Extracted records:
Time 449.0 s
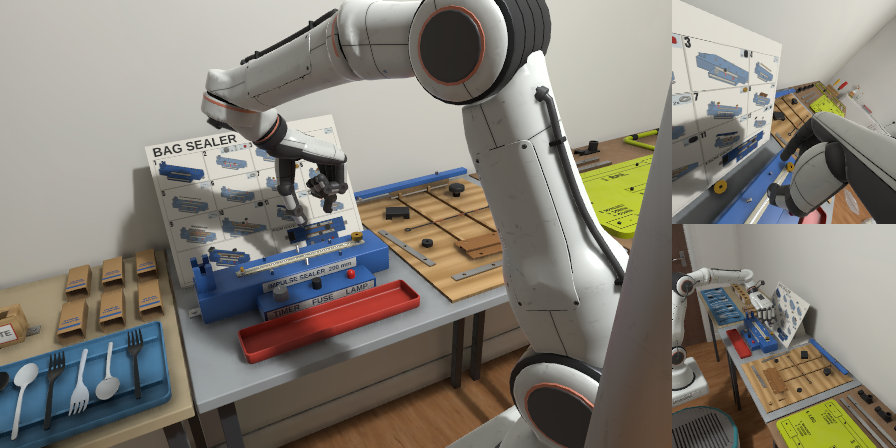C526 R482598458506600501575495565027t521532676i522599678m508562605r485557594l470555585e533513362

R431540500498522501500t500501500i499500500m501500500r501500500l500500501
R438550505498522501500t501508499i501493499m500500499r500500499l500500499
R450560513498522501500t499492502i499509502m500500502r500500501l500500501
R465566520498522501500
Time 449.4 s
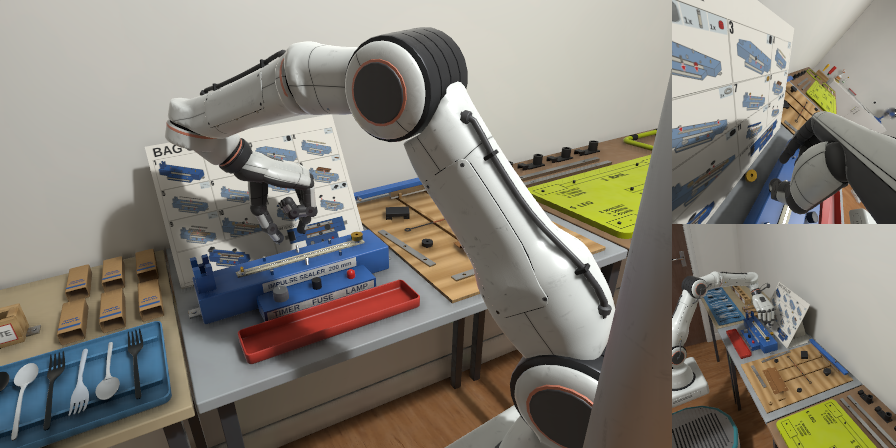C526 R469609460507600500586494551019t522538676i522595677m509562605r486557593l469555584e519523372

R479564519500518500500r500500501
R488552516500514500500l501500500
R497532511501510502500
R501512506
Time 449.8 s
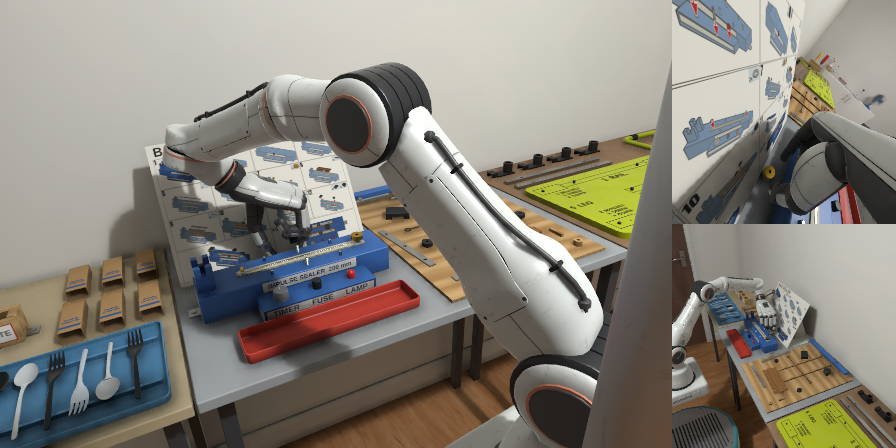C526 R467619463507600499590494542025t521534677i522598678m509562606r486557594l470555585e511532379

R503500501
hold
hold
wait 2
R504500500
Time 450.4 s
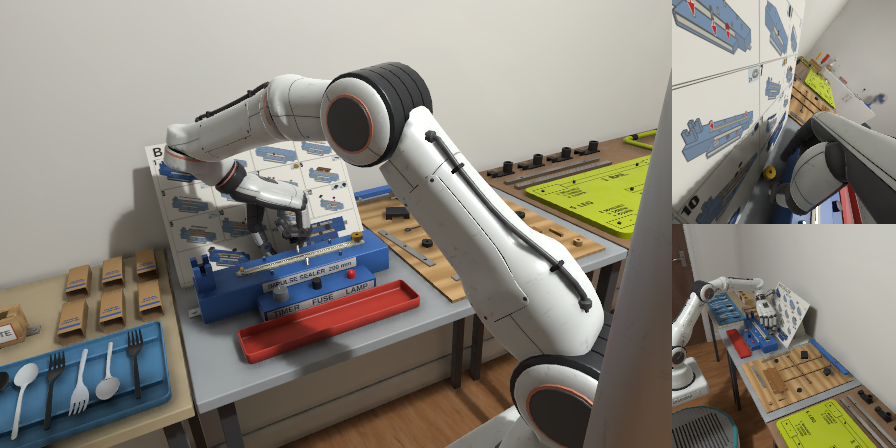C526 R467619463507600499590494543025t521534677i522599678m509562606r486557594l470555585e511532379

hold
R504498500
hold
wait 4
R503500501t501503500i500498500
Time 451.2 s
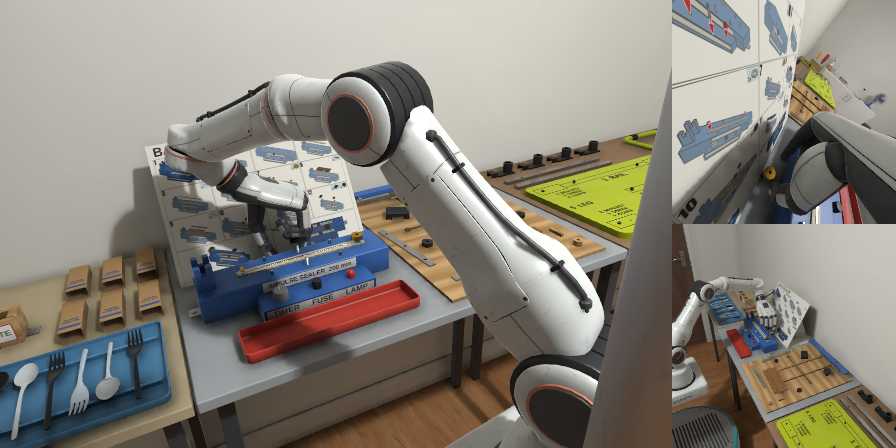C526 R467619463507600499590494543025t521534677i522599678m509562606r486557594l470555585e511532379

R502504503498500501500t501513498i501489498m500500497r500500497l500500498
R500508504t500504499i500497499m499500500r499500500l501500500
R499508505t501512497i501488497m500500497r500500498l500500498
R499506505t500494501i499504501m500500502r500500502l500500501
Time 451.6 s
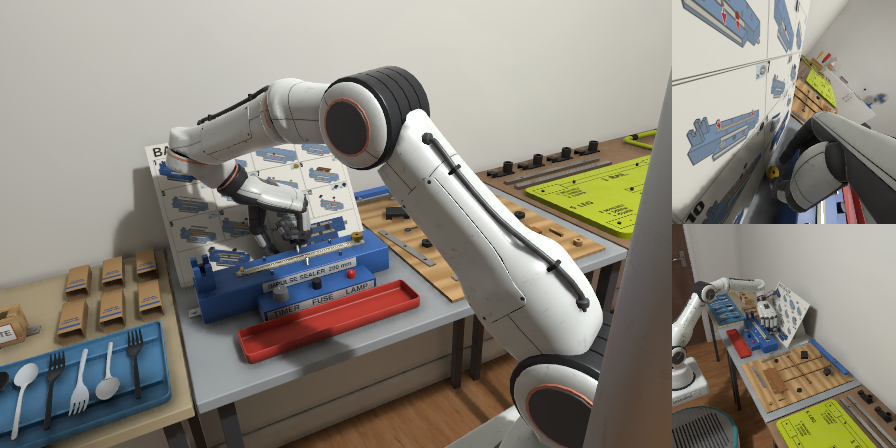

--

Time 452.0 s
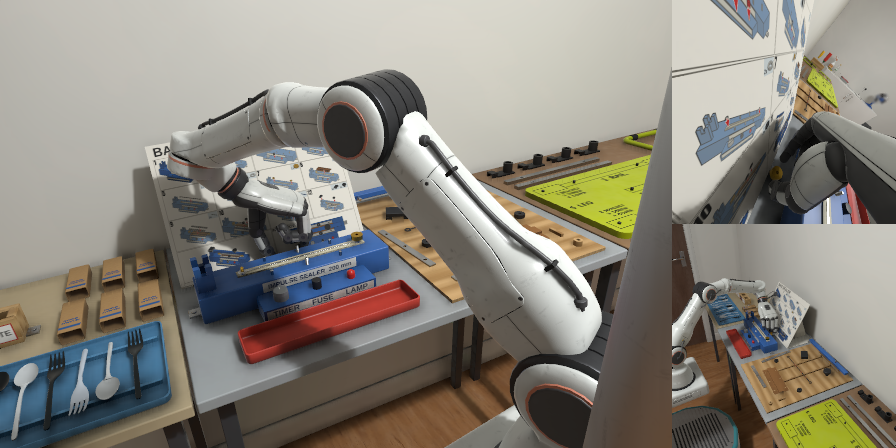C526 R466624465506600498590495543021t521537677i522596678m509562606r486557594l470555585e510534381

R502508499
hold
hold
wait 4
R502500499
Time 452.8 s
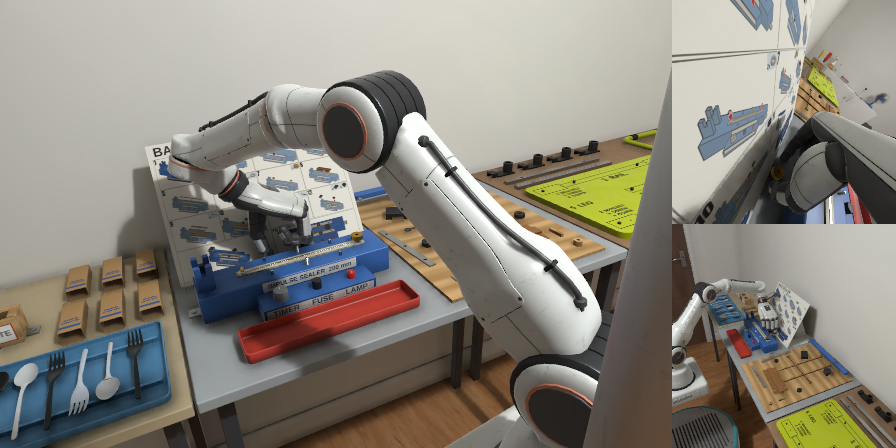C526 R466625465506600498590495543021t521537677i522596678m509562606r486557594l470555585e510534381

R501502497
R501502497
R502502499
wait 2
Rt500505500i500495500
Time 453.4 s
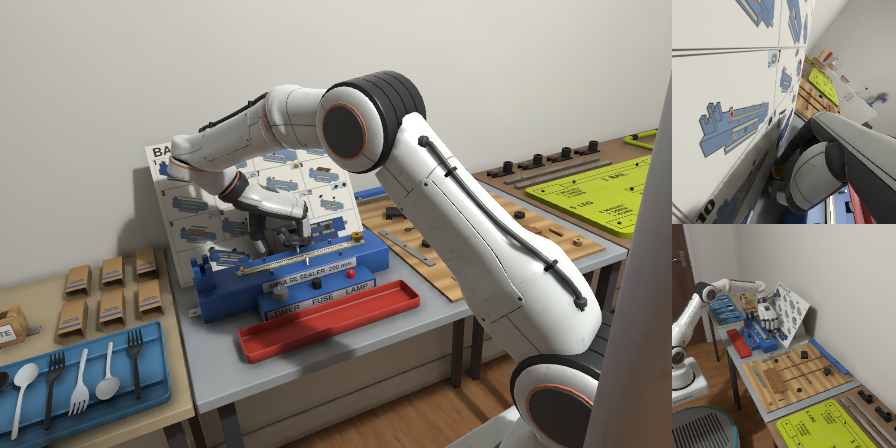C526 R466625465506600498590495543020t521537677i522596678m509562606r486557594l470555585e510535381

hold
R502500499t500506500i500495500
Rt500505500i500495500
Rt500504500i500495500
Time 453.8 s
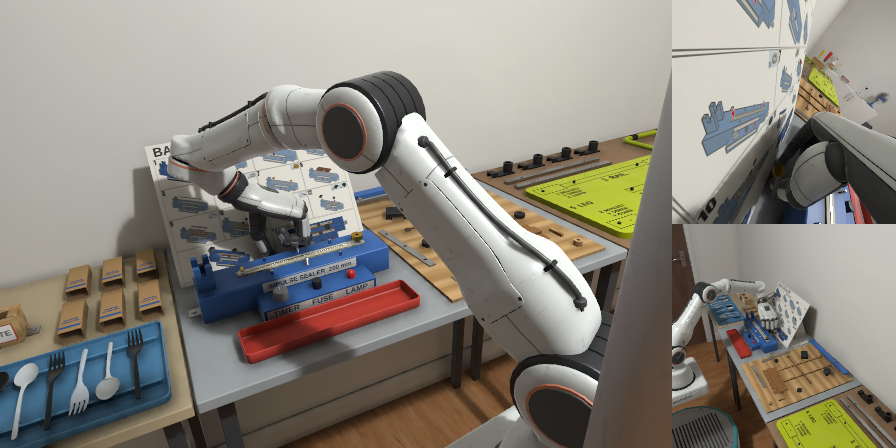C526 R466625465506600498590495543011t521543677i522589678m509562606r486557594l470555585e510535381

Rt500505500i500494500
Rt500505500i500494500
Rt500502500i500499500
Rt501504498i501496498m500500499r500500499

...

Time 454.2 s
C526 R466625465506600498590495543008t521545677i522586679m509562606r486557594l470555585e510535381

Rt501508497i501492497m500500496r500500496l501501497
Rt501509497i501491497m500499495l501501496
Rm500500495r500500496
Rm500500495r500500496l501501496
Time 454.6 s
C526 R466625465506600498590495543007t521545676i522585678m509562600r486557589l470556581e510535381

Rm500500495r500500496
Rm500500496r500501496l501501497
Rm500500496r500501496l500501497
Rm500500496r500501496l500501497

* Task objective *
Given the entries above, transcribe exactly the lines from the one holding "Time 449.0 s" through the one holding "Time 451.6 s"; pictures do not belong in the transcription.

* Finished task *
Time 449.0 s
C526 R482598458506600501575495565027t521532676i522599678m508562605r485557594l470555585e533513362

R431540500498522501500t500501500i499500500m501500500r501500500l500500501
R438550505498522501500t501508499i501493499m500500499r500500499l500500499
R450560513498522501500t499492502i499509502m500500502r500500501l500500501
R465566520498522501500
Time 449.4 s
C526 R469609460507600500586494551019t522538676i522595677m509562605r486557593l469555584e519523372

R479564519500518500500r500500501
R488552516500514500500l501500500
R497532511501510502500
R501512506
Time 449.8 s
C526 R467619463507600499590494542025t521534677i522598678m509562606r486557594l470555585e511532379

R503500501
hold
hold
wait 2
R504500500
Time 450.4 s
C526 R467619463507600499590494543025t521534677i522599678m509562606r486557594l470555585e511532379

hold
R504498500
hold
wait 4
R503500501t501503500i500498500
Time 451.2 s
C526 R467619463507600499590494543025t521534677i522599678m509562606r486557594l470555585e511532379

R502504503498500501500t501513498i501489498m500500497r500500497l500500498
R500508504t500504499i500497499m499500500r499500500l501500500
R499508505t501512497i501488497m500500497r500500498l500500498
R499506505t500494501i499504501m500500502r500500502l500500501
Time 451.6 s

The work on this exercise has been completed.